Can You Get Your Record Expunged?

An expungement proceeding is a type of lawsuit in which a first-time offender convicted of a criminal act seeks that the records of that earlier conviction process be sealed, thereby making the records unavailable through the state or federal repositories. If successful, the records are said to be “expunged.” Black’s Law Dictionary defines “expungement of record” as the “Process by which record of criminal conviction is destroyed or sealed from the state or federal repository.” While expungement deals with an underlying criminal record, it is a civil action in which the subject is the petitioner or plaintiff asking a court to declare that the records be expunged.

A very real distinction exists between an expungement and a pardon. When an expungement is granted, the person whose record is expunged may, for most purposes, treat the event as if it never occurred. Rather, it constitutes forgiveness. In the United States, an expungement can be granted only by a judge, while a pardon can be granted only by a governor (for state law offenses) or the president (for federal offenses).

Each jurisdiction whose law allows expungement has its own definitions of expungement proceedings. Generally, expungement is the process to “remove from general review” the records pertaining to a case. In many jurisdictions, however, the records may not completely “disappear” and may still be available to law enforcement, sentencing judges on subsequent offenses and corrections facilities to which the individual may be sentenced on subsequent conviction.

Who can get a court record expunged?

Eligibility for an expungement of an arrest, investigation, detention or conviction record will be based on the law of the jurisdiction in which the record was made. Ordinarily, only the subject of the record may ask that the record be expunged. Often, the subject must meet a number of conditions before the request will be considered. Some jurisdictions allow expungement for the deceased.
Requirements often include one or more of the following:

  • Fulfilling a waiting period between the incident and expungement;
  • Having no intervening incidents;
  • Having no more than a specified number of prior incidents;
  • That the conviction be of a nature not considered to be too serious;
  • That all terms of the sentence be completely fulfilled;
  • That no proceedings be pending;
  • That the incident was disposed without a conviction; or
  • That the petitioner completed probation without any incidents.

Types of convictions that are often not eligible for expungement include:

  • Felonies and first-degree misdemeanors in which the victim is under 18 years of age
  • Rape
  • Sexual battery
  • Corruption of a minor
  • Sexual imposition
  • Obscenity or pornography involving a minor

In some jurisdictions, all records on file within any court, detention or correctional facility, law enforcement or criminal justice agency concerning a person’s detection, apprehension, arrest, detention, trial or disposition of an offense within the criminal justice system can be expunged. Each state sets its own guidelines for what records can be expunged or for whether expungements are available at all. The petitioner requesting an expungement of all or part of their record will have to complete forms and instructions to submit to the appropriate authority. The petitioner may choose to hire an attorney to guide them through the process, or he or she can decide to represent themselves. This is called appearing pro se.

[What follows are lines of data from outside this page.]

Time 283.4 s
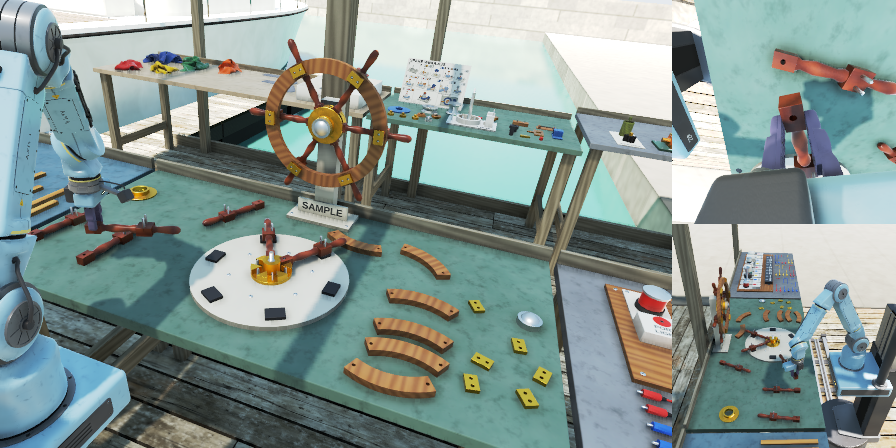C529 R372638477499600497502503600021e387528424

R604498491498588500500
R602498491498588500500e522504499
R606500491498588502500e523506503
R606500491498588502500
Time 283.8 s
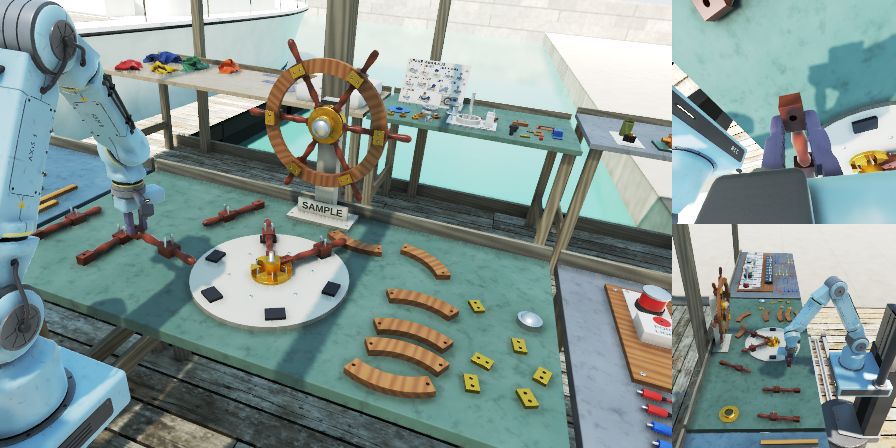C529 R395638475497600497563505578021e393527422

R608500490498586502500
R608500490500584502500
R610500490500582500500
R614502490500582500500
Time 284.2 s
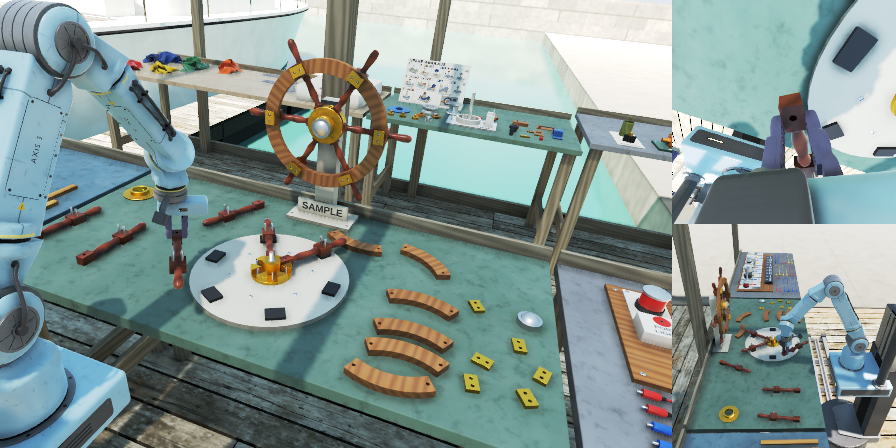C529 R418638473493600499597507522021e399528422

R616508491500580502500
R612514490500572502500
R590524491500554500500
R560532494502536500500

Most jurisdictions have laws that allow, or possibly even require, the expungement of juvenile records once the juvenile reaches a certain age. In some cases, the records are destroyed; sometimes they simply are “sealed.” The purpose of these laws is to allow a minor who was accused of criminal acts or, in the language of many juvenile courts, “delinquent acts” to erase his or her record, typically at the age of 17 or 18. The idea is to allow the juvenile offender to enter adulthood with a “clean slate,” shielding him or her from the negative effects of having a criminal record.

Texas expungement law allows expungement of arrests that did not lead to a finding of guilt and class C misdemeanors if the defendant received deferred adjudication and completed community supervision. The release, dissemination or use of expunged records by any agency is prohibited. Unless being questioned under oath, the defendant may deny the occurrence of the arrest and expungement order. If the defendant was found guilty, pled guilty or pled no contest to any offense other than a class C misdemeanor, the record is not eligible for expungement. However, it may be eligible for nondisclosure if deferred adjudication was granted. If the person who has had a record expunged is applying for enlistment into the armed services, the charge must be revealed or the person shall be disqualified from enlistment and may be liable for criminal action for fraudulent enlistment if the charge is not revealed.